The Rock of Gibraltar
After our travels over the last 12 months having taken us through Spain and Portugal, I am not sure what I expected to find Gibraltar like. It’s a strange place in some ways. Not British but very British, not Spanish but Spanish, not Moorish but there are influences of its old Moorish past everywhere. English, Spanish, Berber, Arabic, Hindi and Sindhi, as well as Maltese, are all widely spoken. But many locals also speak Llanito which is a vernacular unique to Gibraltar. It’s an odd mix of Andalusian Spanish, English and various of the languages mentioned previously. Pidgeon English, I guess! As Craig would say, a real Jambalaya of cultures, languages and religions.
This area was first settled by the Moors in the Middle Ages, was later ruled by Spain and was then ceded to Great Britain in 1713. The telltales of that history include fortifications from the 14th century Moorish
Castle high up on the Rock, the Great Siege Tunnels of the 18th century, and the remains of fortifications from World War II. It is clearly strategically important, overlooking the 13km stretch of water between Europe and the African continent. Half the world’s seaborne trade passes through this ‘choke point’ and consequently Gibraltar’s economy is very much dependent upon that stretch of water. Tourism, online gambling, financial services and cargo ship movements are the basis of the economy here. It is somewhat of a tax haven for international business and most goods come duty free.
This little part of Britain is only 6.7sqkm and is obviously dominated by the Rock which looms 426m straight up overhead. It’s home to about 30,000 Gibraltarians apparently making it one of the most densely populated territories in the world. Interesting side fact, there is zero, zilch, Nada, water!

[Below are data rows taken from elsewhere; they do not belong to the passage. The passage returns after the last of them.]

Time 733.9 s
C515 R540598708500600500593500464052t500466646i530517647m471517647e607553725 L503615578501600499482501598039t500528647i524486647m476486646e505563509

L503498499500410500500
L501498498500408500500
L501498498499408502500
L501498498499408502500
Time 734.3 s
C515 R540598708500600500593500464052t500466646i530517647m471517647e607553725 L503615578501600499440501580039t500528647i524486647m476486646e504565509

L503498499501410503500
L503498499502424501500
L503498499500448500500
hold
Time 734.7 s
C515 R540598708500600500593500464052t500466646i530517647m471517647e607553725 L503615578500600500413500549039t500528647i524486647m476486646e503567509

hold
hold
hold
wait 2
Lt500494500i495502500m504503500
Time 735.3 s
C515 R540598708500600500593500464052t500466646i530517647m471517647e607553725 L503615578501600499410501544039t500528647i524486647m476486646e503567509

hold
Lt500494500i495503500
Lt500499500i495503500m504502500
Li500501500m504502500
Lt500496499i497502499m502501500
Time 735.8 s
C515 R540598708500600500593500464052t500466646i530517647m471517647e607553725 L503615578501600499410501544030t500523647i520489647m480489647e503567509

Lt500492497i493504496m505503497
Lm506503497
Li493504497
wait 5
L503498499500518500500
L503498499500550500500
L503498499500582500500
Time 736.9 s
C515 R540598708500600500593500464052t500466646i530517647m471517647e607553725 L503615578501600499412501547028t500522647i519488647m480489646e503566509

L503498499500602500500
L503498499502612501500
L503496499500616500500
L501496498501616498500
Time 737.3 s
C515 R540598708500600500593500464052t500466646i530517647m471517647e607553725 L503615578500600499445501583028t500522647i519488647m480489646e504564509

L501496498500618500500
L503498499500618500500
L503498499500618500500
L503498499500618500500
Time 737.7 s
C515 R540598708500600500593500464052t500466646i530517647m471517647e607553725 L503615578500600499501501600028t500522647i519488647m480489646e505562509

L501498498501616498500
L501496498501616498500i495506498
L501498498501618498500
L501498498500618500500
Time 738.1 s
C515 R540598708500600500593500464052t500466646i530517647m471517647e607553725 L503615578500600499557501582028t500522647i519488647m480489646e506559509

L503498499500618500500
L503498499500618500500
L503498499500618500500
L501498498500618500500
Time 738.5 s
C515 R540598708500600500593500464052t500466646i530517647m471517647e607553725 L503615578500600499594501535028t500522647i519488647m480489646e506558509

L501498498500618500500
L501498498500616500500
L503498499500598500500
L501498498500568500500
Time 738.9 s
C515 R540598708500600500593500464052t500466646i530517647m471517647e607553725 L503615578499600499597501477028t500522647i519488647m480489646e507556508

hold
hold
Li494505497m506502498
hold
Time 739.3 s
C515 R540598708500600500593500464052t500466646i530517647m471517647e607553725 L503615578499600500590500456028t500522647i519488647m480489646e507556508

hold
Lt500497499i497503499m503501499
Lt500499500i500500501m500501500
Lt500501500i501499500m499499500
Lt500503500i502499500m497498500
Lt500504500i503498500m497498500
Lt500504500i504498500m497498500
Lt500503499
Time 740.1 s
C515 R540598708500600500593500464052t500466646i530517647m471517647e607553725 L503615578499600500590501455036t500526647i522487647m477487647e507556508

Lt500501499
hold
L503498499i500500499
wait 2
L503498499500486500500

All the water on this little peninsula is produced by desalination plants.
It’s so densely populated that there is nowhere to grow except out and up and there are currently huge land reclamation works occurring on the waterfront next door to us. Obviously, everything goes up. Most people either live in high rise apartment complexes or old colonial era two and three storey townhouse style buildings dotted up along the mountainside. Down in the city area, there is one small little park with grass, but beyond that…the whole accessible place is all paved with cobblestones or concrete. And roads…did I mention roads? For such a small place, I am astounded by the number of cars, scooters and roads. Criminal really as it would lend itself well to small electric buses or cable cars and more pedestrian ways but that’s just me. It seems there is at least one car or scooter for each of the 30,000 residents in this 6sqkm space!
Of course, up on the Rock, there is a fabulous nature reserve with spectacular views all round as well as a resident population of Barbary macaques (monkeys). The reserve actually covers around 40% of the land
area of Gibraltar but of course you need to be a mountain goat to climb up there. Fortunately, there is a cable car that takes you to the top and if you are keen, you can come back down via the Med Steps.
So, what do I think of Gib? Don’t know really. I think it’s like any small country town/city, you need to live here for years to really get below the surface and feel like it's home. People are certainly friendly and welcoming. It’s an odd mix of cultures and religions. And while the demographic is mixed, it is also clearly a favourite retirement spot for many Brits so there is a predominantly aging population particularly around the waterfront. Equally however, it is a popular holiday spot for families and the odd bucks/hens groups! My first impression was that it seemed confused. Wants to be British but Spanish as well, and can’t quite decide and Brexit debate hasn't helped. There are Union Jacks all around, along with British Fish’n’Chip shops, many a grungy old British Pub, and the usual British chain shops like Topshop, Marks & Spence, and Morrisons. But there are also tapas bars and restaurants, old world style Spanish veggie shops/stands and the typical European fresh food markets. Which is better....can't say really. I think Gibraltar needs to just gets happy with itself, love its own unique skin and leave behind the shackles of old! There you go.
I have enjoyed my time here and my long and exhausting walks around the peninsula and up the enormous number of stairs here. I have also met some truly interesting people and the other boaties on my jetty who have made me feel welcome. And for that, I am once again grateful and humbled by.
But it is time to move on and get Inelsamo back out there with wind in her sails!!